During his work on the committee, Podliska said he worked closely with Rep. Jim Jordan, a conservative Republican who often bucks GOP establishment leaders. And long before joining the committee, Podliska was chairman of the University of Wisconsin-Madison's College Republicans during his time there and later interned at the Media Research Center, a conservative media watchdog.

That watchdog group was founded by Brent Bozell, an outspoken conservative who has slammed Clinton over Benghazi and her use of a personal email server and this year endorsed Republican Sen. Ted Cruz for president.

His conservatism even seeped into a date when he participated in the Washington Post's "Date Lab" series, pulling out his phone to prove to his date that labor unions could in fact compel workers to join their union.

Podliska previously worked on security and foreign policy issues at a federal defense agency from 1997 to 2014.

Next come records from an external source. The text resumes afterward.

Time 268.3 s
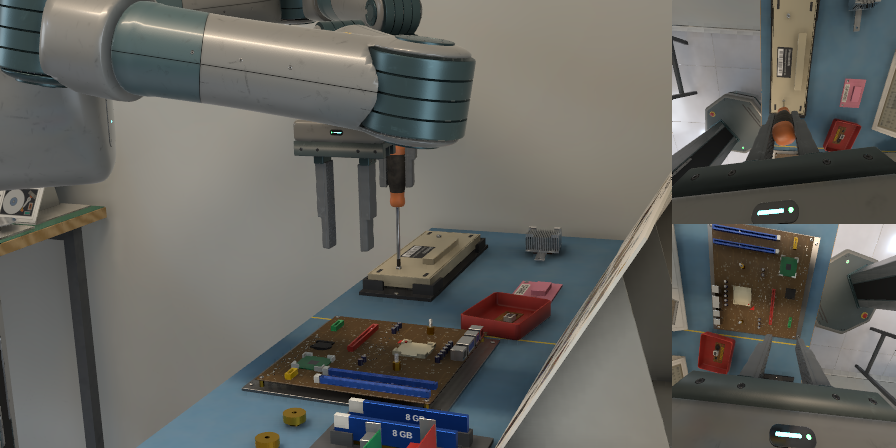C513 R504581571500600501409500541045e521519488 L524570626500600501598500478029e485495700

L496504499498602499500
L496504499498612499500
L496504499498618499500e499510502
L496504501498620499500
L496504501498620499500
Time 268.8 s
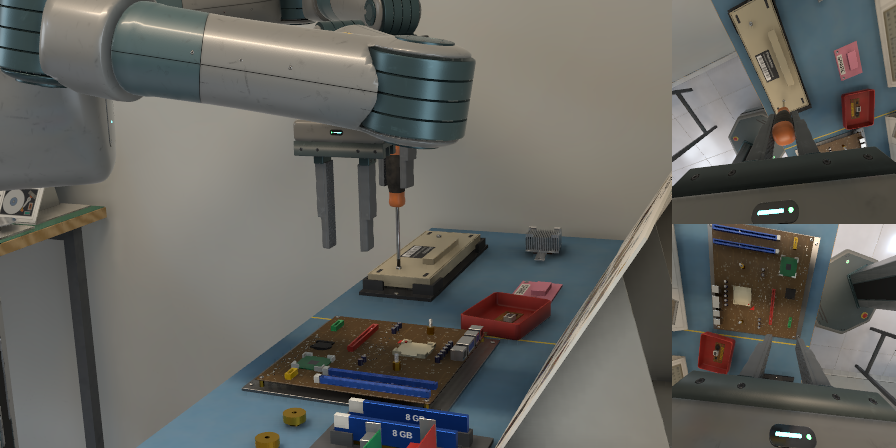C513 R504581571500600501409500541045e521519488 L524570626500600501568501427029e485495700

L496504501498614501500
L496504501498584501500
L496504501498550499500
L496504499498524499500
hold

His legal team is composed of a trio of attorneys who have previously represented service members and veterans in discrimination lawsuits and who claim varying political affiliations.

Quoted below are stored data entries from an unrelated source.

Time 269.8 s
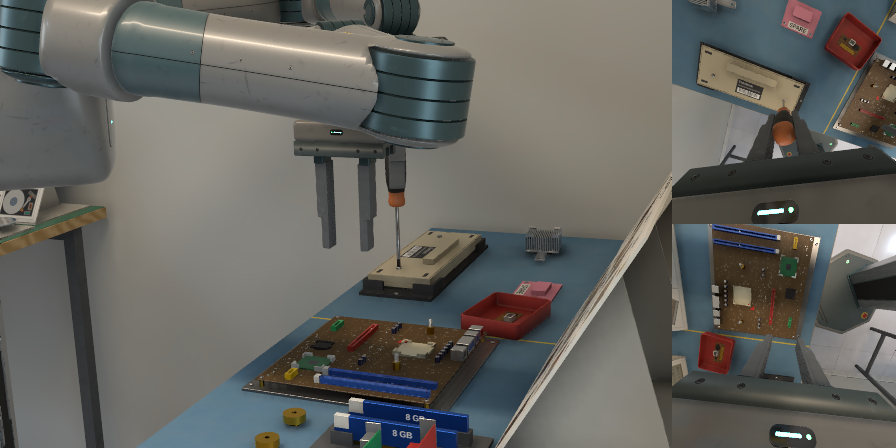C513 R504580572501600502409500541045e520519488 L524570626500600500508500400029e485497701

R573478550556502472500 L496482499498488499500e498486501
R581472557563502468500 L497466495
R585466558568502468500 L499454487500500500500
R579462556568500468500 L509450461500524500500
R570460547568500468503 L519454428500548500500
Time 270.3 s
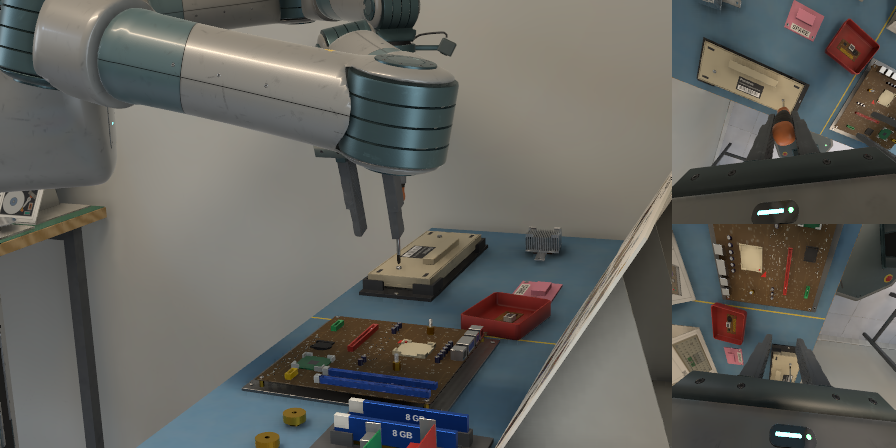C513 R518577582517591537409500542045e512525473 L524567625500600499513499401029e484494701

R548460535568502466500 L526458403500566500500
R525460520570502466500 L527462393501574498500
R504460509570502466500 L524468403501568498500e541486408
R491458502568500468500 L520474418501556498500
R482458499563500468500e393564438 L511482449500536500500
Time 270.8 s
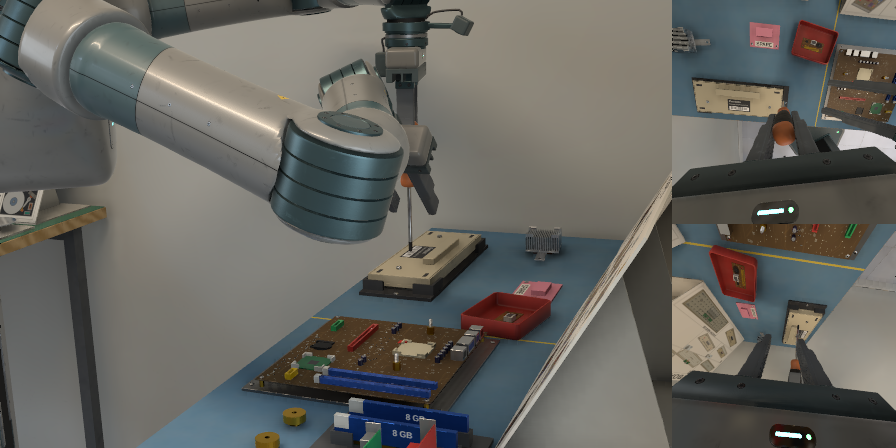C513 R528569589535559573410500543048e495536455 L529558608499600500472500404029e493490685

One, Romer-Friedman, has worked for a number of labor unions, including serving as a legislative representative for the United Steelworkers of America, before serving as labor counsel to the late liberal Sen. Ted Kennedy of Massachusetts. He also donated $500 in both 2008 and 2012 to President Barack Obama's presidential campaigns.He won a $6 million settlement for Reserve members in a similar military discrimination case against United Airlines last year.

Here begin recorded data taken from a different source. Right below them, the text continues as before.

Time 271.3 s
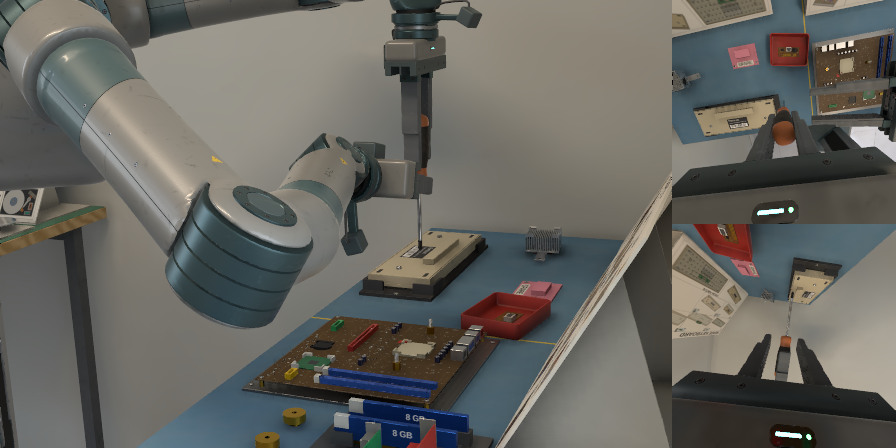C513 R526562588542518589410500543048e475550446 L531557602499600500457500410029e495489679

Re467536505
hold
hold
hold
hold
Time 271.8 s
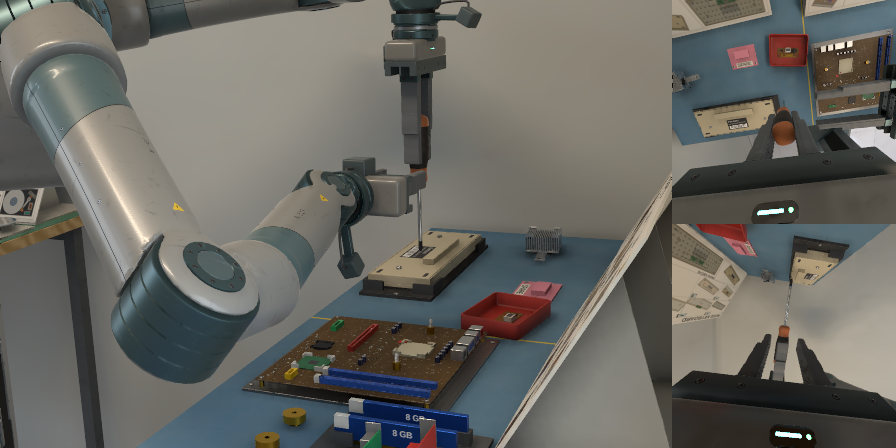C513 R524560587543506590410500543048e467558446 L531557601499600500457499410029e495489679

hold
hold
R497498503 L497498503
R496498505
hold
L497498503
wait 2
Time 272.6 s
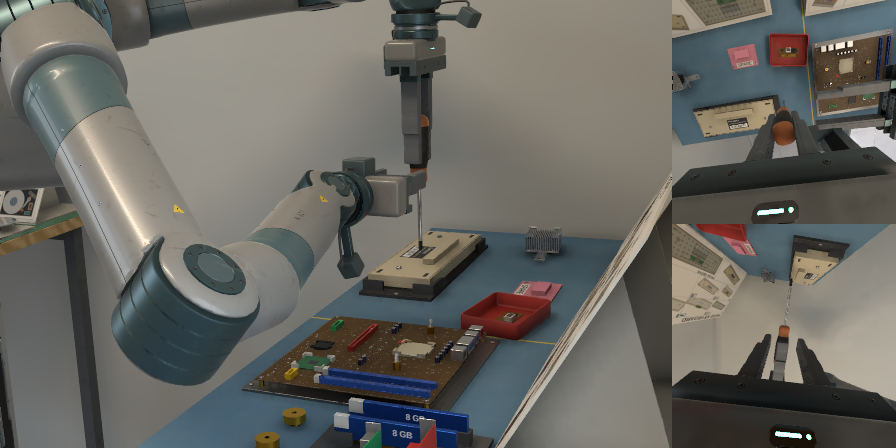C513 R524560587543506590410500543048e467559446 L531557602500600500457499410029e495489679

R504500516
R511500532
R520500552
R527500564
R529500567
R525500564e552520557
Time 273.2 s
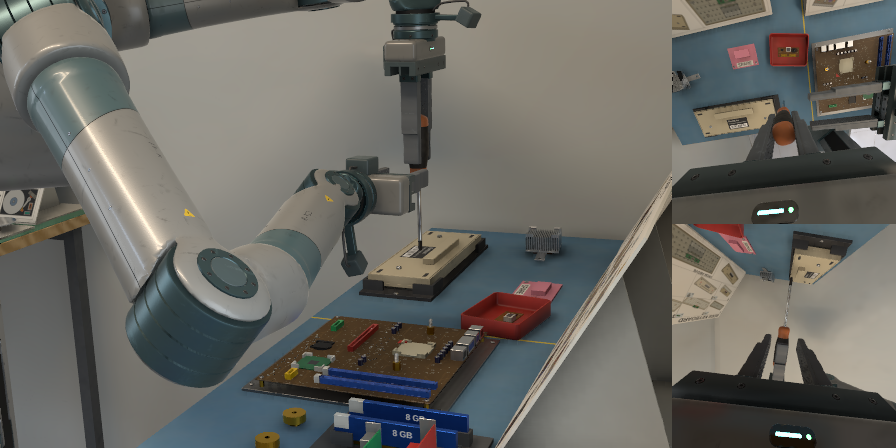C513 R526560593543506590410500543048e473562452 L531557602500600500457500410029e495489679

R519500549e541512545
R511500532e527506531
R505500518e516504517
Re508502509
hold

Another, former Marine Thomas Jarrard, is a conservative Republican who served in a leadership post for the party in Spokane, Washington, and five years ago served as campaign manager to a Republican running for the Washington state legislature. He also attended a fundraiser for Rep. Cathy McMorris Rodgers, the highest-ranking woman in House GOP leadership.

Joseph Napiltonia, a former Navy SEAL and the third lawyer on the case, describes himself as "apolitical" and a "middle of the road guy" who has donated to Republicans and Democrats running for local office.

Podliska had also initially hired a lawyer to look into his case who the Benghazi committee spokesman said "withdrew from representing him."

Romer-Friedman said Podliska hired an initial lawyer to see if he had a legitimate claim but soon dropped that lawyer to hire his current attorneys, who are experts in military discrimination cases. Romer-Friedman could not immediately identify the first lawyer.

Podliska plans to file the lawsuit next month after a 30-day mediation phase required under the Uniformed Services Employment and Reemployment Rights Act passes. Podliska said he could not comment on the mediation process.

Podliska's planned lawsuit will ask the court to order the committee to reinstate him as an investigator on the committee and to reimburse him for wages and benefits lost as a result of his firing. His annual salary on the committee was $130,000, according to public records.

Podliska also leveled accusations about the committee's work environment, telling CNN that "there was very little work actually being done."

He said half the staff was "surfing the Web all day long" and said "there was plenty of drinking during the work day."

And while he was reprimanded for sharing an invitation to an event with his colleagues via work email, he said a group of staffers had set up a "gun buying club" for "chrome-plated, monogrammed Tiffany-style Glock nine millimeters" and that staffers would spend "hours at a time" designing the guns.

The committee spokesperson declined to address these allegations.

"It was a classic case -- and this is me, as a conservative -- of taxpayer waste, fraud and abuse," he said. "It should not have occurred."